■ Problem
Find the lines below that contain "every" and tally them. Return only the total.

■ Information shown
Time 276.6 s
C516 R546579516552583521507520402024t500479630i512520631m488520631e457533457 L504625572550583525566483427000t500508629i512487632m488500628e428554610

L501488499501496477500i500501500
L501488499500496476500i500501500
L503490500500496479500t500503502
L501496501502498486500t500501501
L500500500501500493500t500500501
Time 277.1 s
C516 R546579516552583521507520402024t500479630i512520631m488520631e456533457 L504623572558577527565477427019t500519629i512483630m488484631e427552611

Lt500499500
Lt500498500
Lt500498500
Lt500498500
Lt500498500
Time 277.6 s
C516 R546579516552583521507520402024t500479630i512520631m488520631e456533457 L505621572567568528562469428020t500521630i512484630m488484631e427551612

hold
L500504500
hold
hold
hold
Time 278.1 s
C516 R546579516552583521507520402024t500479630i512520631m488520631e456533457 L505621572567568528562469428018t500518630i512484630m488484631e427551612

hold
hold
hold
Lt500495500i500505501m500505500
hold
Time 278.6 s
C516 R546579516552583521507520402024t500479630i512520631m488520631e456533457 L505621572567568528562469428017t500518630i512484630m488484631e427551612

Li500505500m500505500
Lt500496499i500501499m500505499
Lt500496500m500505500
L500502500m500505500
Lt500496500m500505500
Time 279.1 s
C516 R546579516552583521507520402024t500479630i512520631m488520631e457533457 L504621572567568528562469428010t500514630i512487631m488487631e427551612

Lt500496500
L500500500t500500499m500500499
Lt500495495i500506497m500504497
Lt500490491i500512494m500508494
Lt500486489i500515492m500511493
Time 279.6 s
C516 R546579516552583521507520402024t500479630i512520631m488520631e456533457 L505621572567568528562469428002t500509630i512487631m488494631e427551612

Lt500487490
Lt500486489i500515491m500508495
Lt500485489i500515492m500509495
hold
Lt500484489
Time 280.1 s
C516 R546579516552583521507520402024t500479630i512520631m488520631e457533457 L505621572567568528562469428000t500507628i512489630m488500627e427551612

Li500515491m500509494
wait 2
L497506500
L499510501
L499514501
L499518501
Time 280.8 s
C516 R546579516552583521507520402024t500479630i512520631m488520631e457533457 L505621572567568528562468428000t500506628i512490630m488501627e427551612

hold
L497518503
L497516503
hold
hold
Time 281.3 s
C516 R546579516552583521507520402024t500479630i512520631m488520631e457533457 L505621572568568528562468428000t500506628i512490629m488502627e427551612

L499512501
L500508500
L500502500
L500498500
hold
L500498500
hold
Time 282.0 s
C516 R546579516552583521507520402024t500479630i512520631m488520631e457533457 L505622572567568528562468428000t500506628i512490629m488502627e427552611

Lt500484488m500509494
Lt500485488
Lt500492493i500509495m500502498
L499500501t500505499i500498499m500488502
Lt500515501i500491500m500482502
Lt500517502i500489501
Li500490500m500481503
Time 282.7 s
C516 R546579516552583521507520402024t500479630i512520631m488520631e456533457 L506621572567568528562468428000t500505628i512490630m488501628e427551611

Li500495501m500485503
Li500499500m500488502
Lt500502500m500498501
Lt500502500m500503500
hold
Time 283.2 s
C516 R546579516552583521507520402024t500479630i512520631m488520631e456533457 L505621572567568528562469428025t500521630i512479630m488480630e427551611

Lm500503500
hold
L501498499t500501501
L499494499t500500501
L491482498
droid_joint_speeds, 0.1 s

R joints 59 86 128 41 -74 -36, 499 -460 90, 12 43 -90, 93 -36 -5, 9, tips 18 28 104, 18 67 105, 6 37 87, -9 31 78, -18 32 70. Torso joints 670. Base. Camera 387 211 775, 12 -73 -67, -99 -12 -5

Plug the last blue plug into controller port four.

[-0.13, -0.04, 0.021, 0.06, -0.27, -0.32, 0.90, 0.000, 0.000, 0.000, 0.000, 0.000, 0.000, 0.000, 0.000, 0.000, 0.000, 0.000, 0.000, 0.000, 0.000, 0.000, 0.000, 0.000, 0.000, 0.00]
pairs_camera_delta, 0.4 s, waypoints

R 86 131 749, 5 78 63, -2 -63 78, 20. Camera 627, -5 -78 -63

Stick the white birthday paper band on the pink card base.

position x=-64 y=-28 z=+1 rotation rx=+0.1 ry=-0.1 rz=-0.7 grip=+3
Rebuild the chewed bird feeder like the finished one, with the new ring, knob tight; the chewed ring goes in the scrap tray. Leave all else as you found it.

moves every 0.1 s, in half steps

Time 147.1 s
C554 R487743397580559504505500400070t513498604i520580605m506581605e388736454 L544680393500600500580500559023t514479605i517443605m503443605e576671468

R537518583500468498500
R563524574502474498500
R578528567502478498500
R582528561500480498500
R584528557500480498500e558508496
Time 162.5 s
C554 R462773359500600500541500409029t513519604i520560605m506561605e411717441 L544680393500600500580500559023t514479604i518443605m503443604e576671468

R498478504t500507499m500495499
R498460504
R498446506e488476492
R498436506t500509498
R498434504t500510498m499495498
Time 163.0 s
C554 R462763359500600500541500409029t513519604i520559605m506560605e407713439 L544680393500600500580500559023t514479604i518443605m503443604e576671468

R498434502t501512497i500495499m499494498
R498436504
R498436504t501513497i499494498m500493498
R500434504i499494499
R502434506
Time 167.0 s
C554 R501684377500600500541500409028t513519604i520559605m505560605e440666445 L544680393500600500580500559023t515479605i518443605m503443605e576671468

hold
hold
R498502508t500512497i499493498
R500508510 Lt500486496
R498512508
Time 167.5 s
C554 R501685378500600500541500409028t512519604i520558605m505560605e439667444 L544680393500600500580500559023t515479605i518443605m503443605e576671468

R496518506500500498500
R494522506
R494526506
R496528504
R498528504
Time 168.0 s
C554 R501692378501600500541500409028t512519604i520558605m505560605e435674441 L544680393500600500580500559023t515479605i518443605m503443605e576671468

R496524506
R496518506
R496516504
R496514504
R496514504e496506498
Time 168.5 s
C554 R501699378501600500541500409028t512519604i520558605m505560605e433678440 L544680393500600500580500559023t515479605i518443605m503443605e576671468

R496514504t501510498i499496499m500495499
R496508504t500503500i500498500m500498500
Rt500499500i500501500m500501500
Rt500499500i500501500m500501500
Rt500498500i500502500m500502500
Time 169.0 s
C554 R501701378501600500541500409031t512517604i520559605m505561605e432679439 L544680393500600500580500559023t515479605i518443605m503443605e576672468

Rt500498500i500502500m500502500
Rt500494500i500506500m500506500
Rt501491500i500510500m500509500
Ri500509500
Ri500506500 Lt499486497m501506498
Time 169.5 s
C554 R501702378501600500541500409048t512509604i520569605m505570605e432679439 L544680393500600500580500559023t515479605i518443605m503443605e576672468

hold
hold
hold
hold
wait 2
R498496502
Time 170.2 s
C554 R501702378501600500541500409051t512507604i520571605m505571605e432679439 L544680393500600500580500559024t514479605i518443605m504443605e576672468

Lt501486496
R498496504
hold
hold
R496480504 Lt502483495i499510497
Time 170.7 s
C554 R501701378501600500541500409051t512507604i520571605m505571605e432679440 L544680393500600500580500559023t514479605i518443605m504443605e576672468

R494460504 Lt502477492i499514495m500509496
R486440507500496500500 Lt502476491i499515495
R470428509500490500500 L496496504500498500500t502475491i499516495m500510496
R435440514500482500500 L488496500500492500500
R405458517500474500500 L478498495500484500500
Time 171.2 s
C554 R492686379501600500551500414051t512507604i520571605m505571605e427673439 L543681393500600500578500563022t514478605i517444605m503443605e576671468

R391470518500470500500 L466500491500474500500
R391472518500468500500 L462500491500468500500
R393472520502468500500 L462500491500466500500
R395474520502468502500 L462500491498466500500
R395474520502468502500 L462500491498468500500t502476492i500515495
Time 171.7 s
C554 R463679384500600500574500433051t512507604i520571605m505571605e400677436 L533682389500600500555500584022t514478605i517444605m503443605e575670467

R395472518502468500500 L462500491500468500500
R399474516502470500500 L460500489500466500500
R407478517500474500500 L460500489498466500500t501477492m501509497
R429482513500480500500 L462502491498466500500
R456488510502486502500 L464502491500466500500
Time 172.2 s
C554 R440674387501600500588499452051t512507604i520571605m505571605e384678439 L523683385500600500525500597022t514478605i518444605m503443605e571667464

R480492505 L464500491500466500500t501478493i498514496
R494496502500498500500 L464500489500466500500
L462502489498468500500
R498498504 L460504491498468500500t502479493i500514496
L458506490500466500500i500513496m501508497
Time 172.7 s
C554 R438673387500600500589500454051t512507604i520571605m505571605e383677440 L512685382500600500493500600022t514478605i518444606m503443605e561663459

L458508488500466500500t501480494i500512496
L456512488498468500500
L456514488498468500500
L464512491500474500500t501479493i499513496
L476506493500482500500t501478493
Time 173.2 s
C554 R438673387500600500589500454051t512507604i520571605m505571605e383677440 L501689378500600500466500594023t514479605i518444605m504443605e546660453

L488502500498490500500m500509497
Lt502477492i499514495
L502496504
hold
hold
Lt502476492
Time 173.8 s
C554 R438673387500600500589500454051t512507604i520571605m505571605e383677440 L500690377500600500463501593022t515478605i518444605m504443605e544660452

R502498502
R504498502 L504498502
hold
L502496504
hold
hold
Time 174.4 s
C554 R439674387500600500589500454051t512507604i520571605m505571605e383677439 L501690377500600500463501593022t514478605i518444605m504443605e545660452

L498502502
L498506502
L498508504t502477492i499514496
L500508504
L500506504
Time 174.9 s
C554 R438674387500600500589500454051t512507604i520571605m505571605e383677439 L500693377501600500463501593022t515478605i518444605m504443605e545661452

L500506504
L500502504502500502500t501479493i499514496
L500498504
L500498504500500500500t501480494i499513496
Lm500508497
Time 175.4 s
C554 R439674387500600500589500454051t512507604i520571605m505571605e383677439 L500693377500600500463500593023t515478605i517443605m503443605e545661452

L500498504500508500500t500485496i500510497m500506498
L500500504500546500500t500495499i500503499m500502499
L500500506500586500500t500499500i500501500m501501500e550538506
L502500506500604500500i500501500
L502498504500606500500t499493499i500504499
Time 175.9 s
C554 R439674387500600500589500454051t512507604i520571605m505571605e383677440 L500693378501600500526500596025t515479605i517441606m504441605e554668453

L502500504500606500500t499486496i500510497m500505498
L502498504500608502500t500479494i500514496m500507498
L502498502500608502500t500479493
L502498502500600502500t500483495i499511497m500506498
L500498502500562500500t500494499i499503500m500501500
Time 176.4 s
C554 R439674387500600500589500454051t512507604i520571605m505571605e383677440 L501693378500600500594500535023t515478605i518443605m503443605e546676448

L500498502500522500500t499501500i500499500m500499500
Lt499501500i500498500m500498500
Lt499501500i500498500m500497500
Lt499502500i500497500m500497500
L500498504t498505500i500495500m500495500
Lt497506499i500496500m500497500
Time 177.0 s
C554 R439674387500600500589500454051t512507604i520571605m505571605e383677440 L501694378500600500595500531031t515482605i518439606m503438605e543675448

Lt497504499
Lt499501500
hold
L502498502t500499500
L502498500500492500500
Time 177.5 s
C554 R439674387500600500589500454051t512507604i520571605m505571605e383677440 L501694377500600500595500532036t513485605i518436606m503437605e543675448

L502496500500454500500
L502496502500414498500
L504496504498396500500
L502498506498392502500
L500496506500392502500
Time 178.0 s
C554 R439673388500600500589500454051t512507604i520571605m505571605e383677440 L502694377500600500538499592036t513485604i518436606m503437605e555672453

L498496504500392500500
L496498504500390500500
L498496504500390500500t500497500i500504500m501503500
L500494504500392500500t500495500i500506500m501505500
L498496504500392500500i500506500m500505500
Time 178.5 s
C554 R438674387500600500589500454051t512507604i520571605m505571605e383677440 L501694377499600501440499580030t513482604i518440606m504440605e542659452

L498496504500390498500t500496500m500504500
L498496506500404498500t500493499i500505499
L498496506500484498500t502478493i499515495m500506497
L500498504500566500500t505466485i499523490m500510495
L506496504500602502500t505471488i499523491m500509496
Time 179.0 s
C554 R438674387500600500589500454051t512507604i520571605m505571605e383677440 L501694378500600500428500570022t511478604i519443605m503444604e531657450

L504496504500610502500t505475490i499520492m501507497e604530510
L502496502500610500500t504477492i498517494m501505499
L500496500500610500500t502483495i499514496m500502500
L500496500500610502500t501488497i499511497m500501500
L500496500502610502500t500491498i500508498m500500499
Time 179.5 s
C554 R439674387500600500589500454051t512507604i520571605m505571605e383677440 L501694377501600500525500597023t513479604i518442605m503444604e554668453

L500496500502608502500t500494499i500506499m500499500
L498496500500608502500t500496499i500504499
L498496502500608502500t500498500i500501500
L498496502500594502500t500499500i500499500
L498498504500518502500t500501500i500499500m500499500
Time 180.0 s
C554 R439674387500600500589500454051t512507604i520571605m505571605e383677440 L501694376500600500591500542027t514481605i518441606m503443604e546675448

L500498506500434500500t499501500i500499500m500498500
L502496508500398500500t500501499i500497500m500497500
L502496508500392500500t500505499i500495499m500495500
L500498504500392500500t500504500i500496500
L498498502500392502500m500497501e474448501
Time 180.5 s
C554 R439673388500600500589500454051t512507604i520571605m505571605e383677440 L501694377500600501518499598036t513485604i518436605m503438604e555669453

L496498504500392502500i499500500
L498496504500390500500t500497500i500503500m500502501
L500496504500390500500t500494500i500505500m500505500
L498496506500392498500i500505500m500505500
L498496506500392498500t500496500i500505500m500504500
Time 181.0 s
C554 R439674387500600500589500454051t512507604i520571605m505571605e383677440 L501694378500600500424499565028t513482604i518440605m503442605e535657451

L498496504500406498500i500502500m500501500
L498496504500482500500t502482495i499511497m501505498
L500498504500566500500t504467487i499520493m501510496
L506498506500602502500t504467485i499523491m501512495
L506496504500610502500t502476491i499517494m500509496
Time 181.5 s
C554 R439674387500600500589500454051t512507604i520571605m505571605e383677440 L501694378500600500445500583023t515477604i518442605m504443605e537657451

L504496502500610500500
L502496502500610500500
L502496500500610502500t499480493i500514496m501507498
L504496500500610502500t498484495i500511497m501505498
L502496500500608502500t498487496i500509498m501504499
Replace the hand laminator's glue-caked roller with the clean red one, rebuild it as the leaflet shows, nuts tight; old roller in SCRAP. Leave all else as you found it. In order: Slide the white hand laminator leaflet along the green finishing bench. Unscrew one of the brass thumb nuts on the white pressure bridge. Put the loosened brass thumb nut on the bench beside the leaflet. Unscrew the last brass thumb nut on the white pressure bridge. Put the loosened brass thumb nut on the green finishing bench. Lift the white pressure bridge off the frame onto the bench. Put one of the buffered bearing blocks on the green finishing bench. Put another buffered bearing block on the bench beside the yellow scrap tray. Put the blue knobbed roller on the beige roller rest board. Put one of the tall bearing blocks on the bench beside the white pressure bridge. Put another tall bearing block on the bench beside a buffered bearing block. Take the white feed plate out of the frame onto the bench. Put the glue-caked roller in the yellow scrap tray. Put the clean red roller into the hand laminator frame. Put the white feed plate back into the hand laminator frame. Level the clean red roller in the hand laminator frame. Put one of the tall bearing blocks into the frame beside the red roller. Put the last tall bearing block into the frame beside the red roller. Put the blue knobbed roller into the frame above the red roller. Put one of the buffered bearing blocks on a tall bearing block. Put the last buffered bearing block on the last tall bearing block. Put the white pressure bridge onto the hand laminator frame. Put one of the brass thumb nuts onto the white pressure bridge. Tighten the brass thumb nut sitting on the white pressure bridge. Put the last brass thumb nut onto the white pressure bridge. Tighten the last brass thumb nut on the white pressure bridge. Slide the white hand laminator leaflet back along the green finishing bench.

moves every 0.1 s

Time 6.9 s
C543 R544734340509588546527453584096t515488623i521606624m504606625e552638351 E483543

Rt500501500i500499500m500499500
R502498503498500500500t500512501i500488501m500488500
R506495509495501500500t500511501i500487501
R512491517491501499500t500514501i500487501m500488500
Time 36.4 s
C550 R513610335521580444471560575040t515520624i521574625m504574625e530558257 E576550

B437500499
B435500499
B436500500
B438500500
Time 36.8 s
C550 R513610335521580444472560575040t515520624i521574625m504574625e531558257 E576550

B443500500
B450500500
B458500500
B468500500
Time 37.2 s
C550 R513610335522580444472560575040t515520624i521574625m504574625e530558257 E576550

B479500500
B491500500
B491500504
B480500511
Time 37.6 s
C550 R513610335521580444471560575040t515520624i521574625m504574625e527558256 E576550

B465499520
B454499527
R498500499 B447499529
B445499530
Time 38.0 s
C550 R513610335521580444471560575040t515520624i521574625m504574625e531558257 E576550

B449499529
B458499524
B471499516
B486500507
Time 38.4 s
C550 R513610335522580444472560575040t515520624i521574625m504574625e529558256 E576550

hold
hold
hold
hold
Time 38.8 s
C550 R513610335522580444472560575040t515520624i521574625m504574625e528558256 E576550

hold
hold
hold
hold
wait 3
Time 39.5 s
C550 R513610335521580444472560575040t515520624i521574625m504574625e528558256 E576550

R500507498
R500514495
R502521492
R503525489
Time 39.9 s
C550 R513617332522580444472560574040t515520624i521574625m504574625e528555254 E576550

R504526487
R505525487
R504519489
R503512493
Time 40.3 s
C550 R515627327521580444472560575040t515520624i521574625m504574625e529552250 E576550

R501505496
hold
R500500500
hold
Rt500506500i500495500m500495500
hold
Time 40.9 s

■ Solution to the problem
2